Novo Nordisk announced headline results from the PIONEER PLUS trial, a phase 3b, 68-week, efficacy and safety trial with once-daily oral semaglutide 25 mg and 50 mg versus 14 mg as add-on to a stable dose of 1-3 oral antidiabetic medicines in people with type 2 diabetes in need of treatment intensification. The trial achieved its primary endpoint by demonstrating a statistically significant and superior reduction in HbA1c at week 52 with both the 25 mg and 50 mg doses versus the 14 mg dose of oral semaglutide.

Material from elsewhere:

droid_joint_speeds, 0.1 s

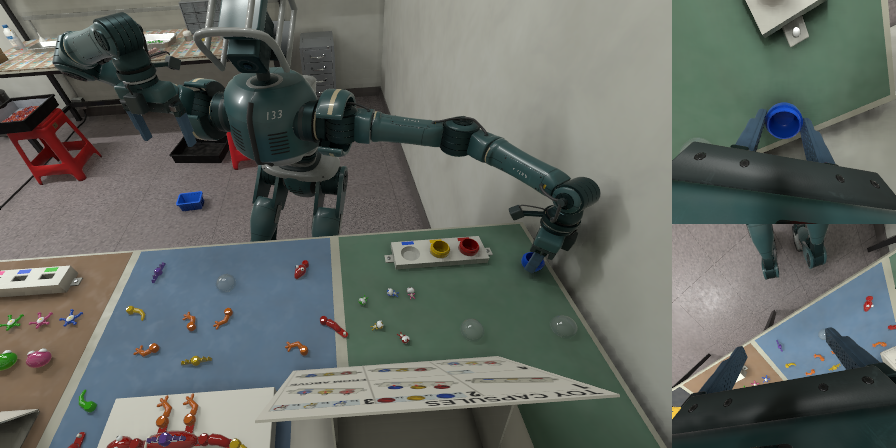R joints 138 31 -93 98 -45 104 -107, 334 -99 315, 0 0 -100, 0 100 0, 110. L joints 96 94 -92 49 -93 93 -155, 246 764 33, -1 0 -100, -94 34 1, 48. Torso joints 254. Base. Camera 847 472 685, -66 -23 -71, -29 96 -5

When evaluating the effects of treatment taken as intended and from a mean baseline HbA1c of 9.0 %, people treated with 25 mg and 50 mg oral semaglutide achieved a statistically significant higher HbA1c reduction of 1.9 percentage points and 2.2 percentage points, respectively, compared with a reduction of 1.5 percentage points with oral semaglutide 14 mg. From a mean baseline body weight of 96.4 kg, people treated with oral semaglutide 25 mg and 50 mg experienced a statistically significant higher weight loss of 7.0 kg and 9.2 kg, respectively, compared with a reduction of 4.5 kg with oral semaglutide 14 mg. When applying the treatment policy estimand, people treated with 25 mg and 50 mg oral semaglutide achieved a superior HbA1c reduction of 1.8 percentage points and 2.0 percentage points, respectively, compared with a reduction of 1.5 percentage points with oral semaglutide 14 mg. People treated with oral semaglutide 25 mg and 50 mg experienced a superior weight loss of 6.7 kg and 8.0 kg, respectively, compared with a reduction of 4.4 kg with oral semaglutide 14 mg. "We are pleased to see the results from the PIONEER PLUS trial which add further evidence of the benefits of oral semaglutide for people living with type 2 diabetes," said Martin Holst Lange, executive vice president for Development at Novo Nordisk. "The higher efficacy from 25 mg and 50 mg doses provides the option to progress to higher doses if additional glycemic control or weight loss are needed". The company added: "Novo Nordisk expects to file for regulatory approvals in the US and the EU in 2023. The global roll-out of the 25 mg and 50 mg doses is contingent on portfolio prioritisations and manufacturing capacity."